The front door opened. A big-haired frosted blonde entered. She had the hard look of a has-been party girl taking the express lane from thirty to senior citizen. She stopped beside me and laid her pink sequined purse on the bar counter.

The blonde peeled off a denim jacket with pile lining and revealed a tangerine tube top squeezing a pair of leathered breasts. Shiny earrings hefty as horseshoes drooped from her earlobes. Her blue eyes were the color of faded ink.

She parked her narrow jeans on the adjacent stool. Her perfume would’ve made a skunk cry for a gas mask.
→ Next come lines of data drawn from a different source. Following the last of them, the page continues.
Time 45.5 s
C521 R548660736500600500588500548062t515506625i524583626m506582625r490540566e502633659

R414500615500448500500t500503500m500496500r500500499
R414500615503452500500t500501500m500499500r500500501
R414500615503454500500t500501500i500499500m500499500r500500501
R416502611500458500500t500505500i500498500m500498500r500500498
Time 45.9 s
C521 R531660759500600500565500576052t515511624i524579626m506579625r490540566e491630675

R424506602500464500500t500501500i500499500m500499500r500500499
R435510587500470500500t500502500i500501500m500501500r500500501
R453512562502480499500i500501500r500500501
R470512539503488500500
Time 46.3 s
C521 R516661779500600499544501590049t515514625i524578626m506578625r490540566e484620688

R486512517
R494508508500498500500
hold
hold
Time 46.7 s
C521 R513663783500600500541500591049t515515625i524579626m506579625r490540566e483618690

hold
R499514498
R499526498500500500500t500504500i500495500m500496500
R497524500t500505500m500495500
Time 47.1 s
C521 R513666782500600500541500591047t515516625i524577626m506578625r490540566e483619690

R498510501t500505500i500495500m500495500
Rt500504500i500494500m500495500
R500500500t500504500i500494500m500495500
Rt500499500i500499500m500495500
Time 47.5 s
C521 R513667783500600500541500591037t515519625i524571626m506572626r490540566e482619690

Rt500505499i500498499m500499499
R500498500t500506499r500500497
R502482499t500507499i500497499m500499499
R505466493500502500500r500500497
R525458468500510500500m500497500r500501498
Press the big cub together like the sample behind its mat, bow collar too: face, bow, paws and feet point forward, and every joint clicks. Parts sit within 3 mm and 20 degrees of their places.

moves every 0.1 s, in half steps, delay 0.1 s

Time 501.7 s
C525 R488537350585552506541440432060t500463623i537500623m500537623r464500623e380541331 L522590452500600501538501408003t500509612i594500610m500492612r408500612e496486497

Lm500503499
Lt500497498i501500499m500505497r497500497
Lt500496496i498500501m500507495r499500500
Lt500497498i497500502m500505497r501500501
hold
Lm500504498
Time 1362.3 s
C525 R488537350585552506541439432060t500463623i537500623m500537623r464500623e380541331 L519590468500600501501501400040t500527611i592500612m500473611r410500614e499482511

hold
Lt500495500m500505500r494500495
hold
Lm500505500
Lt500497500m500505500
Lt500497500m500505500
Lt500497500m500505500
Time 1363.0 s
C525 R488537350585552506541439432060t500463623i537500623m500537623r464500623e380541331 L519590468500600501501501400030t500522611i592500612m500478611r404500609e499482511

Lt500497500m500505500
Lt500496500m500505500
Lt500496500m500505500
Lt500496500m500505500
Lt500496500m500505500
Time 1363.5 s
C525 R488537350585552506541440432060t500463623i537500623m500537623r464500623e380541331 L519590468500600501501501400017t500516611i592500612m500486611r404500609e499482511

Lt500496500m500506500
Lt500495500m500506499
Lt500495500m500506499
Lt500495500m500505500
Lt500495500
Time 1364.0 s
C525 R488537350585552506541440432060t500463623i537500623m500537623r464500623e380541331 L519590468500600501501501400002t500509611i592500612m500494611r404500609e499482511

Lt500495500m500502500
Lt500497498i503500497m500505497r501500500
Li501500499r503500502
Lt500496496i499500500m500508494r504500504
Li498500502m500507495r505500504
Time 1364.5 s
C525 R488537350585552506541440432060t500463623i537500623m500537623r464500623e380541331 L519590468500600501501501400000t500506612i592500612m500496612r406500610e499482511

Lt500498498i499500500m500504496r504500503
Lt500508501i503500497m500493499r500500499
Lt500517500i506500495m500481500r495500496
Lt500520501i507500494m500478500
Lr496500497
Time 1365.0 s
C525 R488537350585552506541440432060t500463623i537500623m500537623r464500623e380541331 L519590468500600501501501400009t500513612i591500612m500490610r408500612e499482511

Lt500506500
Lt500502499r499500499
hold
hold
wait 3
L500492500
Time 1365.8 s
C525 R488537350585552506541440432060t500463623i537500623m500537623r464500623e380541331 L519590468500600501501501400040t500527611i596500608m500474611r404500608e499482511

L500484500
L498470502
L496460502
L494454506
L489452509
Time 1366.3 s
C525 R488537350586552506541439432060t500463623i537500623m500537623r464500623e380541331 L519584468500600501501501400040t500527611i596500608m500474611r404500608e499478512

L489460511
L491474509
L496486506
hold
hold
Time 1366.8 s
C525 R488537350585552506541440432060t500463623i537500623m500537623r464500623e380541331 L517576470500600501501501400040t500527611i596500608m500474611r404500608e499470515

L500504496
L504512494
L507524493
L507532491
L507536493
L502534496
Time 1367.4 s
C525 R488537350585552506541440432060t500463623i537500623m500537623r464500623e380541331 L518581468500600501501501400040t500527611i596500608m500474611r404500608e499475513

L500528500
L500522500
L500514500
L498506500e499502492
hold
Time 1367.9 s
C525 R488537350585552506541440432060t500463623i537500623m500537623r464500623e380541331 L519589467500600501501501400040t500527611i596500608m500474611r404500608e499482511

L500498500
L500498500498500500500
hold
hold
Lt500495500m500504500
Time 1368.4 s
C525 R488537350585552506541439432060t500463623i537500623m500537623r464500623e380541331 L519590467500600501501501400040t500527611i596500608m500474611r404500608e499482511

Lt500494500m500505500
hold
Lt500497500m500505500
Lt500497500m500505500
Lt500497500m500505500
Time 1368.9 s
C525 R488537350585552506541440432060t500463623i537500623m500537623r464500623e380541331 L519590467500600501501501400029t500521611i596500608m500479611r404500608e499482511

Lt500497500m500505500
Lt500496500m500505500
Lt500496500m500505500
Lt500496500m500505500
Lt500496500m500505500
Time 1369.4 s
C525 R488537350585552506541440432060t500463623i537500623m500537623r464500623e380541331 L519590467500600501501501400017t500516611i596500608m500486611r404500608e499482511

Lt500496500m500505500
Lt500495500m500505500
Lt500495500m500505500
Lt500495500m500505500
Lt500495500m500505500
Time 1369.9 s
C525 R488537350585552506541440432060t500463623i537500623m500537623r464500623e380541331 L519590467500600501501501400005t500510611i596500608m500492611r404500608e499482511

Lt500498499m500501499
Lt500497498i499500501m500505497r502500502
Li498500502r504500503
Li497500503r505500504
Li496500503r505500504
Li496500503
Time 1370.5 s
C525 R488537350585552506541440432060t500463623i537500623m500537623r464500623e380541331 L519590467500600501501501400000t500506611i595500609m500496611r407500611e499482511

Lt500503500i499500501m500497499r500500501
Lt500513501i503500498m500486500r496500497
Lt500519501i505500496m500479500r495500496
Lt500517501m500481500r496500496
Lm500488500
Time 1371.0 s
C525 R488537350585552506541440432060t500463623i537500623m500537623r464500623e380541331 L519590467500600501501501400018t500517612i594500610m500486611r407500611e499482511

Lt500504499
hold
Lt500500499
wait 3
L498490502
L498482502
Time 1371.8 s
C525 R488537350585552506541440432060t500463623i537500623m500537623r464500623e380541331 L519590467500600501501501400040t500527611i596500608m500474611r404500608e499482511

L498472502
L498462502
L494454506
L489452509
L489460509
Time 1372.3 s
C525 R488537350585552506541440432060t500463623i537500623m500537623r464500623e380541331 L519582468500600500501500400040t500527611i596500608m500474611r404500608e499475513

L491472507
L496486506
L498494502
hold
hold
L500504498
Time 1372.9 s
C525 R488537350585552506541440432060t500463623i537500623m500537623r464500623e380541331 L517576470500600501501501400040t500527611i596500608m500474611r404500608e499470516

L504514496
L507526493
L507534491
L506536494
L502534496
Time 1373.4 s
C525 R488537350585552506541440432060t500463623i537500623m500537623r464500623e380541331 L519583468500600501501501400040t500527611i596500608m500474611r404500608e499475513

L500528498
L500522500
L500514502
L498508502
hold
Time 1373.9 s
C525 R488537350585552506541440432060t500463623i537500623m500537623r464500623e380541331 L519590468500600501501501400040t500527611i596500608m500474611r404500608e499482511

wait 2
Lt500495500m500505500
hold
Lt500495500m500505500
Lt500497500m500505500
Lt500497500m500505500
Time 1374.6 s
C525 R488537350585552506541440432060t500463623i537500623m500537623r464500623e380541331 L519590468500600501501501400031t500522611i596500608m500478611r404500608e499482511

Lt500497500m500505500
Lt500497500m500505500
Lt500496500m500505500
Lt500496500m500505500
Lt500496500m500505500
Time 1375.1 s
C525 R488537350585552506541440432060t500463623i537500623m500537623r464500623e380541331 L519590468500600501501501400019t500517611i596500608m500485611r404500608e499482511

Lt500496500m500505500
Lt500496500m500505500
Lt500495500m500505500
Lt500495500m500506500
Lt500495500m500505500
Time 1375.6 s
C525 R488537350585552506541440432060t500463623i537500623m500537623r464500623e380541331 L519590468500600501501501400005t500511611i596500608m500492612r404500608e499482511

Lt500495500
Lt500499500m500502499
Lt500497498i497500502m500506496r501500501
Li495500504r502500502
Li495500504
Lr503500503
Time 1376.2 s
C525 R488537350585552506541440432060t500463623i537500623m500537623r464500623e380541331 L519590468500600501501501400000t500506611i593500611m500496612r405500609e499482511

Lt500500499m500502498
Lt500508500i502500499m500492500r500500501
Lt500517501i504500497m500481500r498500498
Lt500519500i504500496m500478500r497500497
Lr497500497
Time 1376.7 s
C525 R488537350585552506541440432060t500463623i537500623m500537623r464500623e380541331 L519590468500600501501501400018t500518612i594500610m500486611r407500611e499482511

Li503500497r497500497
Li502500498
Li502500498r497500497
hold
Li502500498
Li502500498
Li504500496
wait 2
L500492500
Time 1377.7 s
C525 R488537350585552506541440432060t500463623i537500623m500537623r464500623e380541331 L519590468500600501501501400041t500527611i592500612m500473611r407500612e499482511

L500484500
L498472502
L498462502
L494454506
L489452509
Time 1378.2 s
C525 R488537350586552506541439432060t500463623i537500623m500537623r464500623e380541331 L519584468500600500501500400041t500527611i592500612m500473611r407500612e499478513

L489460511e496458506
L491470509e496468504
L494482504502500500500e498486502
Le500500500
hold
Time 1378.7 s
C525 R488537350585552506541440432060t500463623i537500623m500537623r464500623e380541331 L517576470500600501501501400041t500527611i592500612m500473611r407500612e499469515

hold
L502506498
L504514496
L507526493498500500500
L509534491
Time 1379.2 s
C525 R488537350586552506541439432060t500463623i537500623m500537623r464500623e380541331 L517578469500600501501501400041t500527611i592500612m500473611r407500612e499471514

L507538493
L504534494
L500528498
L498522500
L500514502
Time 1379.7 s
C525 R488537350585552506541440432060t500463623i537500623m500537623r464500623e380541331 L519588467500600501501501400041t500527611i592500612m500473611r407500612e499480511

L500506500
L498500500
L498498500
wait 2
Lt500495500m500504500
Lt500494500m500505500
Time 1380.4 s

The woman raised one painted eyebrow in a come-hither look as subtle as a tire iron smacking my nose. “Buy a lady a drink?”

Lady, what lady?

I glanced around the bar to gauge the others’ reactions. This was a place where livers came to die, not for tourists to hook up with the locals.

Mr. Munchkin arrived with a Corona Light for me and a Bud Light for her. He didn’t ask her, the usual? Nor did he ask if I was buying.

She picked the bottle by the neck and raised it in a toast. “Appreciate it.”

I’d lost my thirst and let beads of sweat collect around my bottle. “What gives…”

She completed the question like she had practice. “Shawna.” She propped an elbow on the edge of the bar, leaned on that arm, and gave a pensive look like she was trying to figure out how much money I had in my pocket. “And you?”

“You didn’t let me finish my question. I was going to say, what gives with you being here?”

“Thought you might like some company.” She took a pull on the Bud and left a smudge of lipstick.

Shawna had popped into the bar the minute I sat down and had singled me out. Maybe she’s a hooker-in Morada? — and that’s why the regulars took no notice.

Or something else was going on.

“How about a real drink?” I asked.

Shawna put the beer down and reached for her jacket and purse. “That’s what I’m talking about. Lead the way, cowboy.”